There is absolutely nothing in the story of the creation that implies this. In fact it contradicts this, by its inherent and forceful assertion that there is only one God, and that this God created the first humans without forebears, without relation to other creatures, from clay and a rib, and animated them with his own breath. If something else was meant, it is not said. All you have done is to imagine an utterly unsupported explanation and impose it on the story. Even if, by the wildest coincidence, your imagined explanation were correct, it would not, in any possible way, qualify the story as history, because a story that is not history, and not intended to be history does not become more historical by pretending it says something else.

I have to add that this part of this thread is coming close to convincing me there really are space aliens among us, because it is hard to credit your assertions to human intelligence.
 
So... just to clarify, WHY do you think that 3.3 billion, or three people, or giant chicken scratchings on the desert floor or anything else will actually attract the aliens?
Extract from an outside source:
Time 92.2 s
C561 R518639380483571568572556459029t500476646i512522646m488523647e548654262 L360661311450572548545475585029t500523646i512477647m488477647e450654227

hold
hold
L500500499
In a world where a religious myth of Jehovah forming a man out of dirt and breathing on him is a historical allegory for a race of itinerant saucer gods giving evolution a boost, anything is possible but the likely, anything reasonable but the logical, anything meaningful but the words. The granite of delusion is impervious to all but the carbide tip of fantasy.
 
In a world where a religious myth of Jehovah forming a man out of dirt and breathing on him is a historical allegory for a race of itinerant saucer gods giving evolution a boost, anything is possible but the likely, anything reasonable but the logical, anything meaningful but the words. The granite of delusion is impervious to all but the carbide tip of fantasy.

There's more than one creation story...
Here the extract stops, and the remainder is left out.